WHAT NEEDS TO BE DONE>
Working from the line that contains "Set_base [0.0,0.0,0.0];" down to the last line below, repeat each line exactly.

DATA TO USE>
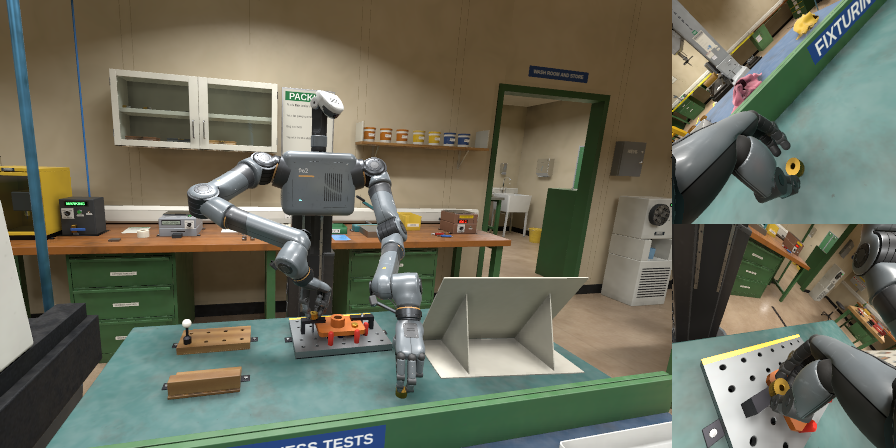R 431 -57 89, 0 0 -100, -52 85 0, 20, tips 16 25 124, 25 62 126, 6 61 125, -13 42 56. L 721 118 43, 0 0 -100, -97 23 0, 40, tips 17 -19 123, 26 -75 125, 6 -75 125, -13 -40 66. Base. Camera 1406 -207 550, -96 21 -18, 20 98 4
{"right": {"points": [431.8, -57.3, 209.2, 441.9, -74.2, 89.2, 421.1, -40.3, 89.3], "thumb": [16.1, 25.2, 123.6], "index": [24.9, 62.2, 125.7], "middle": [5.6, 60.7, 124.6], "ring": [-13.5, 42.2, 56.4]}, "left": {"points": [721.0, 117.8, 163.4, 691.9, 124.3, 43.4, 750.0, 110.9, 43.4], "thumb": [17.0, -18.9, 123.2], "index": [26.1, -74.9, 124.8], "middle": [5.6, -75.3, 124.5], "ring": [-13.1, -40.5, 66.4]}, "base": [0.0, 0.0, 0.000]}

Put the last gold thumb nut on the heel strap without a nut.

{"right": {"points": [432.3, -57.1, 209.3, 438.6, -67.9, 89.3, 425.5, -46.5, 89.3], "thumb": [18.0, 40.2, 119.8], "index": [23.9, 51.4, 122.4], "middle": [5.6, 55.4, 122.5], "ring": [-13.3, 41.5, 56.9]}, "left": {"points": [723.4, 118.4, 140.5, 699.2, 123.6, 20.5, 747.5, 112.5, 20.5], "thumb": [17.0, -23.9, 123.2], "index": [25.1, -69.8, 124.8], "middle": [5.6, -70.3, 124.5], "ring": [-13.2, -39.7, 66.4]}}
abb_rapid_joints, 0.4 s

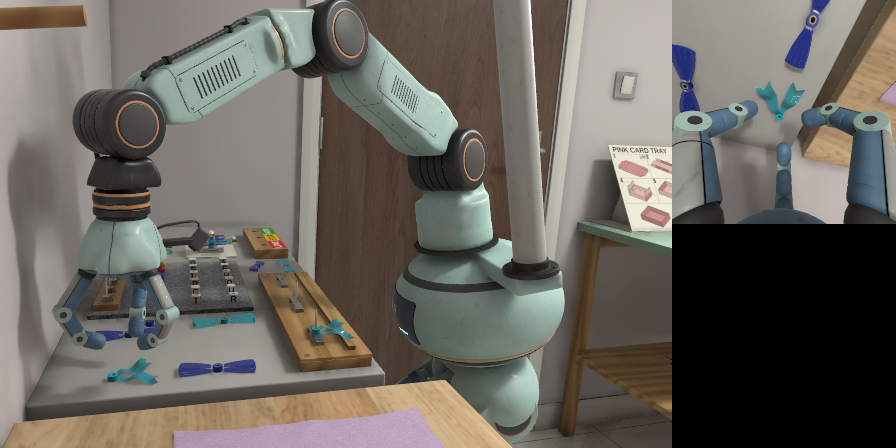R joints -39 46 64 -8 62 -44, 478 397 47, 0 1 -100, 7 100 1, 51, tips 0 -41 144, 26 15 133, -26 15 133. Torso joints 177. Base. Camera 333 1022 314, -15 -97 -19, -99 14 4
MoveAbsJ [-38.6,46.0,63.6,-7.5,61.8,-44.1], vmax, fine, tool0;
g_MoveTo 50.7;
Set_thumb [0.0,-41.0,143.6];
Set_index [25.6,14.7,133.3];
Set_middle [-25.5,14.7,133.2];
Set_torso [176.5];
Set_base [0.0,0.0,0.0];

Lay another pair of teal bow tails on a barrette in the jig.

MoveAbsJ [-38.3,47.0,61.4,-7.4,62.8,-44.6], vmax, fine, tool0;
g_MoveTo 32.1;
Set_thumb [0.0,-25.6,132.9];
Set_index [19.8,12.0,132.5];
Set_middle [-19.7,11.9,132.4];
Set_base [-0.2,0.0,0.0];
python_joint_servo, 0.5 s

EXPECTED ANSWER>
Set_base [0.0,0.0,0.0];

Lay another pair of teal bow tails on a barrette in the jig.

MoveAbsJ [-38.3,47.0,61.4,-7.4,62.8,-44.6], vmax, fine, tool0;
g_MoveTo 32.1;
Set_thumb [0.0,-25.6,132.9];
Set_index [19.8,12.0,132.5];
Set_middle [-19.7,11.9,132.4];
Set_base [-0.2,0.0,0.0];
python_joint_servo, 0.5 s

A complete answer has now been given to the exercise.